United States District Court, W.D. Pennsylvania

October 23, 2019

BEN ROOD, Plaintiff,
R&R EXPRESS, INC., Defendant.


          J. Nicholas Ranjan United States District Judge.

         Plaintiff Ben Rood is a former employee of Defendant R&R Express, Inc. Mr. Rood filed a “collective/class action complaint” alleging, among other things, that R& R Express failed to pay him and others similarly situated overtime in violation of the Fair Labor Standards Act (the “FLSA”).[1] Mr. Rood has moved for conditional certification of an FLSA collective and asks the Court to facilitate providing notice to potential members of this collective. For the reasons stated below, the Court GRANTS Mr. Rood's motion for conditional certification but DENIES his requests related to notice without prejudice.

         I. BACKGROUND

         R&R Express provides transportation and logistics services. [ECF 60, at 3]. R&R Express employed Mr. Rood as a Logistics Coordinator from May 31, 2016 until September 12, 2017. [ECF 1, at ¶¶ 9, 13]. As a Logistics Coordinator, Mr. Rood was “responsible for arranging logistics support (freight brokerage) for industries throughout the contiguous United States.” [Id. at ¶ 31]; accord [ECF 60, at 4]. That required “identifying past customers, or potential customers, with shipping needs and persuading [those] customers to allow [R&R Express] to make arrangements for the movement of the customer's goods.” [ECF 1, at ¶ 32]. Multiple witnesses testified that Logistics Coordinators work whatever hours are required to succeed. [ECF 61, at 3-4]. According to Mr. Rood, that means that he, and other Logistics Coordinators, necessarily worked overtime. [Id.].

         Mr. Rood alleges that these “Logistics Coordinators were all subject to the same policy resulting in the systematic, blanket denial of overtime pay to employees…who regularly worked more than 40 hours in workweeks during the class period who performed non-exempt duties and would otherwise have been entitled to overtime pay during the relevant time period.” [ECF 56, at 7].

         Mr. Rood seeks to recover unpaid overtime on behalf of the “Logistics Coordinators employed by [R&R Express] over the past three years.” [ECF 1, at ¶ 99]. Mr. Rood's proposed collective includes an estimated 18 potential members. [ECF 61, at 4].

         Mr. Rood now moves this Court to conditionally certify a collective action. [ECF 55]. Additionally, Mr. Rood asks the Court to approve his proposed Notice of Conditionally Certified Collective Action Lawsuit [ECF 55-1]; approve his proposed Opt-in Consent Form [ECF 55-2]; and order R&R Express to produce the contact information for each of its current and former employees in the proposed notice group. [ECF 56, at 13-15].


         Section 7 of the FLSA requires employers to pay overtime to certain employees who work more than 40 hours in a work week. 29 U.S.C. § 207(a).
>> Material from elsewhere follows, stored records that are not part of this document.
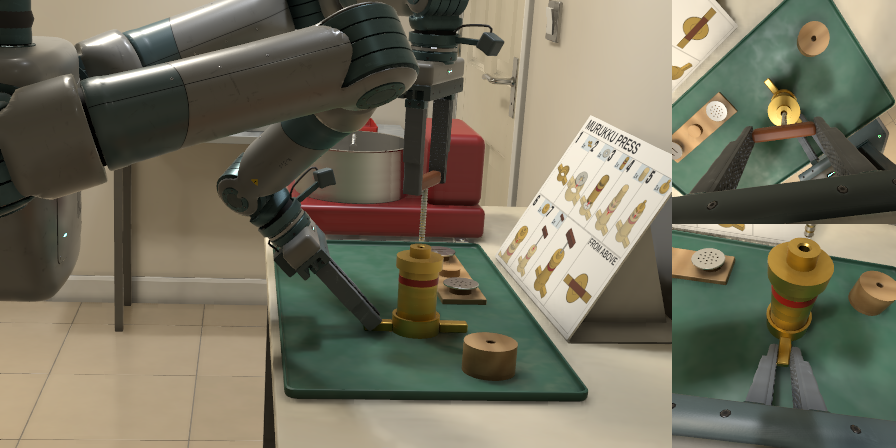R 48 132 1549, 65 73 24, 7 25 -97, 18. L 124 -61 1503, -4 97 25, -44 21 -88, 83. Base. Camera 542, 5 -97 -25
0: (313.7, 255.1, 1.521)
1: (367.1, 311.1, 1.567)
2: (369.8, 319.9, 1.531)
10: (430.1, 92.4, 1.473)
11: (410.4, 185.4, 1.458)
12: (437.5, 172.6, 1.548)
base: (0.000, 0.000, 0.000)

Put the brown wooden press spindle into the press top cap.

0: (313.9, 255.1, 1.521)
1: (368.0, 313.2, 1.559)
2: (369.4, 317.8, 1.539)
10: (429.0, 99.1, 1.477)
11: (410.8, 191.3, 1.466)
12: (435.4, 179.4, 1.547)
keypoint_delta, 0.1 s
Under the FLSA, a plaintiff may bring a collective action behalf of themselves “and other employees similarly situated” to recover unpaid overtime compensation. 28 U.S.C. § 216(b).

         Courts in the Third Circuit “follow a two-step process for deciding whether an action may properly proceed as a collective action under the FLSA.” Camesi v. Univ. of Pittsburgh Med. Ctr., 729 F.3d 239, 243 (3d Cir. 2013).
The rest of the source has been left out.